高位的温柔压迫
教研室的空调风很凉,吹得桌面上的课件纸边角轻轻翻卷。
整屋人都安静,只有键盘轻微的敲击声。
陈姐坐在主位,脊背挺得很直。
她五十不到,以前是公办小学的副校长,正经带过毕业班,抓过全校教研。后来出来做教培,凭一己之力稳住了整个校区的小学部。
机构里清一色都是二十出头的年轻老师,出了校门就扎在这里,没进过正经公办课堂,没摸过真实的校内学情。所有人几乎都是跟着陈姐学出来的。

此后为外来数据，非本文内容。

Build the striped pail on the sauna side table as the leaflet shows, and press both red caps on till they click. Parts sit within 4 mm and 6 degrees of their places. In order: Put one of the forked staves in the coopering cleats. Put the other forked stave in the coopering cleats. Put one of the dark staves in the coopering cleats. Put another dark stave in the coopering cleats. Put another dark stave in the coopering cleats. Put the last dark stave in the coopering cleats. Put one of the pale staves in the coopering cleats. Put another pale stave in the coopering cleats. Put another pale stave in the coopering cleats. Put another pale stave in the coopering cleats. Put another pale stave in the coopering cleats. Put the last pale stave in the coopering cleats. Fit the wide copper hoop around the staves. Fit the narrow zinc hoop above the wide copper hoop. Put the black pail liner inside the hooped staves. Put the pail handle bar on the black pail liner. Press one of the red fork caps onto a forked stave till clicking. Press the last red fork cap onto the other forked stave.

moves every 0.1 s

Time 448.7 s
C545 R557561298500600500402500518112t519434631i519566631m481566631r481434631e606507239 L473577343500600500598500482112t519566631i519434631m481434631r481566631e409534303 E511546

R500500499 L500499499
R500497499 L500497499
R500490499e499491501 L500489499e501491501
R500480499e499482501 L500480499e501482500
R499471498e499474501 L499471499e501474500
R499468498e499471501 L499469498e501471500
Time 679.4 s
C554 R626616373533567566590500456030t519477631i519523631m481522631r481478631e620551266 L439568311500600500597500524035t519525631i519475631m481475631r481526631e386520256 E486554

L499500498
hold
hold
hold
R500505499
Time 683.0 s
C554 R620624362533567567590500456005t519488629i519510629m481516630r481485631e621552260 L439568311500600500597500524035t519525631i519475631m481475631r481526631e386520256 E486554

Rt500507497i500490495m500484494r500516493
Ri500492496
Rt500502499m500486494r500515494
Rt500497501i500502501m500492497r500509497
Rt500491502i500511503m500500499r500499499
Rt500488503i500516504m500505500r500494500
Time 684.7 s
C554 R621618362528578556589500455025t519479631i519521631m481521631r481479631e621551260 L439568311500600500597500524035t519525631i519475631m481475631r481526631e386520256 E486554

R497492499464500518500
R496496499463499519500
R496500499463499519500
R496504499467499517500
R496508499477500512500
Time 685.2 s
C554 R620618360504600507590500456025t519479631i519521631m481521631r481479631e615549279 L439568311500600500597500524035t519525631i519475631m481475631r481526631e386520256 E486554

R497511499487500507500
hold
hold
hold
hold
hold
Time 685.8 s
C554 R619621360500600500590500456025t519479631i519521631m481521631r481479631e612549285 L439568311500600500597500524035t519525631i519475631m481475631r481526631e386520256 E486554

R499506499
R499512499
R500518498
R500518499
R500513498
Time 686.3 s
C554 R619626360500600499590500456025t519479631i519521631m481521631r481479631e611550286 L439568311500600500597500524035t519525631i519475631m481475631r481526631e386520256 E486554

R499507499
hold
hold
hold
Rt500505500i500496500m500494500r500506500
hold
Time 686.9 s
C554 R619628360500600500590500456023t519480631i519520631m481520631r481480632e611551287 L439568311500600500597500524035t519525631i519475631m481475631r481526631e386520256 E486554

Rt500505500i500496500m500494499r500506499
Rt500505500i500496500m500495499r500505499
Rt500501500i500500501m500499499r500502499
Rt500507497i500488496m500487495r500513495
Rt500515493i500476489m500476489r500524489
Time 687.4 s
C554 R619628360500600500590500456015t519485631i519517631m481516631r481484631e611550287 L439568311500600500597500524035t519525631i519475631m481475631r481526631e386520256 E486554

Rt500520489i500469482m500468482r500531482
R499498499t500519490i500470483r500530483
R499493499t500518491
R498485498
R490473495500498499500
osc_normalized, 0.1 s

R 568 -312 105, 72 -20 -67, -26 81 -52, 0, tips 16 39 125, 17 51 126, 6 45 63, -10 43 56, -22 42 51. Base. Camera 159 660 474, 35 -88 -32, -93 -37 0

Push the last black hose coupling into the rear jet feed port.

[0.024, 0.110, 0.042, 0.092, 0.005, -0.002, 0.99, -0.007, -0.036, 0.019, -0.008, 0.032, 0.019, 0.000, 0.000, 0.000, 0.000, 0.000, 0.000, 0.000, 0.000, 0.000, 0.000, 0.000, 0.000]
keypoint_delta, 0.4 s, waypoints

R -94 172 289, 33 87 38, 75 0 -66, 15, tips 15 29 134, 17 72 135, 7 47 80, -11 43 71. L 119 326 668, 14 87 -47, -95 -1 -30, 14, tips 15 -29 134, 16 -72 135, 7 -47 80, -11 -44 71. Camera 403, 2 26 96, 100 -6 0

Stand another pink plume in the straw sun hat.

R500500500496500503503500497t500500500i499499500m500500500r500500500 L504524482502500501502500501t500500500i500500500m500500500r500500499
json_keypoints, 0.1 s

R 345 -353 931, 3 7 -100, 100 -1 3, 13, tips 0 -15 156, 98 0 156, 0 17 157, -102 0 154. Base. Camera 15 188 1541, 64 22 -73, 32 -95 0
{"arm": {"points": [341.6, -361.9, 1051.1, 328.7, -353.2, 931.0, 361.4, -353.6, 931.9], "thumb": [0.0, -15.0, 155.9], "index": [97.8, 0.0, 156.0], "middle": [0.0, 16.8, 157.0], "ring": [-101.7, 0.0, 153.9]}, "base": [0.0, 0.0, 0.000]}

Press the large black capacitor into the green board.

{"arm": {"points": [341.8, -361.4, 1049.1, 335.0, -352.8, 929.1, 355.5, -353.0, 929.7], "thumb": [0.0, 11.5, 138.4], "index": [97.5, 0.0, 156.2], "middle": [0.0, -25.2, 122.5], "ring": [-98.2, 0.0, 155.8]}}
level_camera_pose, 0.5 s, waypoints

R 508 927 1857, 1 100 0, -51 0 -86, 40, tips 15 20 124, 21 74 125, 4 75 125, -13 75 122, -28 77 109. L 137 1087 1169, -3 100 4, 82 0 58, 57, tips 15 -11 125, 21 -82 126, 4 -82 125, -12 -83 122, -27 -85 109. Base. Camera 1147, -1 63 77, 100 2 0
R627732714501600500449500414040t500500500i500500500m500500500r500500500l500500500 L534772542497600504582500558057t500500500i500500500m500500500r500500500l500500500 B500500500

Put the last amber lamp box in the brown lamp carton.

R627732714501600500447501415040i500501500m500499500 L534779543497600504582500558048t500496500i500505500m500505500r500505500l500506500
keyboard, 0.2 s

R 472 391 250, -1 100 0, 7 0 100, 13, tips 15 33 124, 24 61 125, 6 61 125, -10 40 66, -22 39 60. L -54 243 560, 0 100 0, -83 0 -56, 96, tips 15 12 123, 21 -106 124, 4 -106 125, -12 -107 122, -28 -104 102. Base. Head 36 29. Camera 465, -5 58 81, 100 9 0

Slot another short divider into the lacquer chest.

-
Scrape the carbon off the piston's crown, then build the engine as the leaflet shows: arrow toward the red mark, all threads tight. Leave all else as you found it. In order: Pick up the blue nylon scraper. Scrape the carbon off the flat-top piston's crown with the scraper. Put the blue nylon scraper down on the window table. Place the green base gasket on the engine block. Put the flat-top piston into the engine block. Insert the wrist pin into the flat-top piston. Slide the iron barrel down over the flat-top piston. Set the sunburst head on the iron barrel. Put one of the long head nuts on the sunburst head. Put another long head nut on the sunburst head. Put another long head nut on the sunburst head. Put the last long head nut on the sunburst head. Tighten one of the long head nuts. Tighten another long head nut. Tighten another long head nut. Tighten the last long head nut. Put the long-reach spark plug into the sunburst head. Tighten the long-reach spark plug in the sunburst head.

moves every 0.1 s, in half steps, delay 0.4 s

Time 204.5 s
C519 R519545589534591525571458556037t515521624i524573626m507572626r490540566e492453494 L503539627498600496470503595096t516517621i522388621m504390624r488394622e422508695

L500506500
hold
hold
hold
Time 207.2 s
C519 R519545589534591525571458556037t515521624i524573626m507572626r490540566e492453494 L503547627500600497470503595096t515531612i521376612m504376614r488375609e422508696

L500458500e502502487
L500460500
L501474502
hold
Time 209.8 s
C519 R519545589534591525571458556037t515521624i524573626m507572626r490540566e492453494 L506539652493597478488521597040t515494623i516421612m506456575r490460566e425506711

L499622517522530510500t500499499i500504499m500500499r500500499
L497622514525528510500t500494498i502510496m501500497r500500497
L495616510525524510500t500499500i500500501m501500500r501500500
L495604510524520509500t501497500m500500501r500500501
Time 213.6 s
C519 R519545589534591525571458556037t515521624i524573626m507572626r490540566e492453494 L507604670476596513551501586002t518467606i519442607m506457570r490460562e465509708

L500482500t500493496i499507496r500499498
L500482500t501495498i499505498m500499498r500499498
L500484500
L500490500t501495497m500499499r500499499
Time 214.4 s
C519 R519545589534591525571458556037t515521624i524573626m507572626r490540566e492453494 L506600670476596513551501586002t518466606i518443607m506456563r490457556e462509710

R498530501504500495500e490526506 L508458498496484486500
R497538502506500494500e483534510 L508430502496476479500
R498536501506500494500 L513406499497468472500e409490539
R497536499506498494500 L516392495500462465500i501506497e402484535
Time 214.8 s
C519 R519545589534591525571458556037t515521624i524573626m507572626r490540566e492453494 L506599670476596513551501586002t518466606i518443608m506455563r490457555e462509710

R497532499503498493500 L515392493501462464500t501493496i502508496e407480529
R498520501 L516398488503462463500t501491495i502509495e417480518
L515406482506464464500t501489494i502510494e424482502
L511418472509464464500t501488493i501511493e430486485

久而久之,整个学科组的规矩、课件、授课标准,全是她定的。
大家习惯性听她的。
服从,已经成了习惯。
只有林舟不一样。
他入职两年,性子偏硬,不爱盲从,备课总有自己的一套细碎想法。别人都照着统一课件老老实实走流程,唯独他经常对着模板皱眉,总觉得有些环节落地别扭,学生跟不上,课堂很生硬。
这周集体磨课,所有人围坐在一起过新版课件。
轮到林舟发言,他犹豫了几秒,还是开口了。
“陈姐,我觉得这一板块难度跳得有点快,课堂上不好衔接。我试上过一次,学生反应很懵,能不能稍微改一下步骤,拆碎一点讲?”
声音不大,但整个屋子瞬间静了。
所有人下意识抬眼,看向主位的陈姐。
陈姐眼皮都没抬,翻着手里的备课记录,语气平平,没有半点波澜。
“不用改。”
她抬眸,看向林舟,说得很实在,很直白。
“我班上这批学生,全程这么上,做题没问题,掌握得很好。不存在跟不上的情况。”
一句话落地。
没有指责,没有训斥,甚至态度平和。
可就是这一句轻飘飘的实话,直接堵死了林舟所有的话。
林舟的喉咙瞬间像被堵住。
他知道陈姐没有恶意。
她只是在说自己的真实课堂情况,只是就事论事。
可在座所有人都听得出来——她的经验、她的课堂、她带出来的成绩,是所有人默认的标准答案。
她没问题,那有问题的,就只能是他。
是他把控不好课堂,是他不会讲,是他能力不够,才会觉得课件难。
林舟脸上瞬间烧得慌,耳尖发红,当众被压得抬不起头。
四周鸦雀无声,同事们都低着头,没人敢接话。大家心里明镜似的,谁都知道这不是课件的问题,是维度不一样。
陈姐带的是沉淀多年的优质学情,经验老道,控场顶级。
他们这些年轻新人,接手的学生五花八门,底子参差,根本没法照搬那一套。
可没人敢说。
林舟僵在原地,憋了很久,脸上的倔强一点点褪成难堪。
最后他勉强扯出一句:“那……你们看着办吧。我没别的意思,我就按我的想法备。你们自己选。”
语气硬,实则全是妥协和狼狈。
这场教研小分歧,就这么草草翻篇。
没人再讨论修改课件的事。
散会后,大家陆续收拾东西离开。
有人走在后面,听见陈姐低声自言自语了一句,语气坦然,甚至带着几分宽容。
“也行,每个人想法不一样,思路不同,很正常。”
在她眼里,这只是一场普通的教研讨论,各抒己见,她大度包容,没有放在心上。
她一直都是这样。
性子直,说话真,不藏不掖,待人坦荡,从来觉得自己光明磊落,对谁都真心提点,毫无架子。
可她不知道。
刚刚那短短几句话,已经让年轻的林舟,在整个团队面前,颜面扫地。
她以为的真诚直言、实事求是。
落在别人身上,就是毫无破绽的、温柔的、彻彻底底的降维打击。
校区的人都清楚,陈姐是实打实的能人。
她能力极强,眼光毒辣,用人也大胆。
她把自己以前的同学、老同事,不管是不是本学科出身,有没有教培经验,全都拉来校区任职。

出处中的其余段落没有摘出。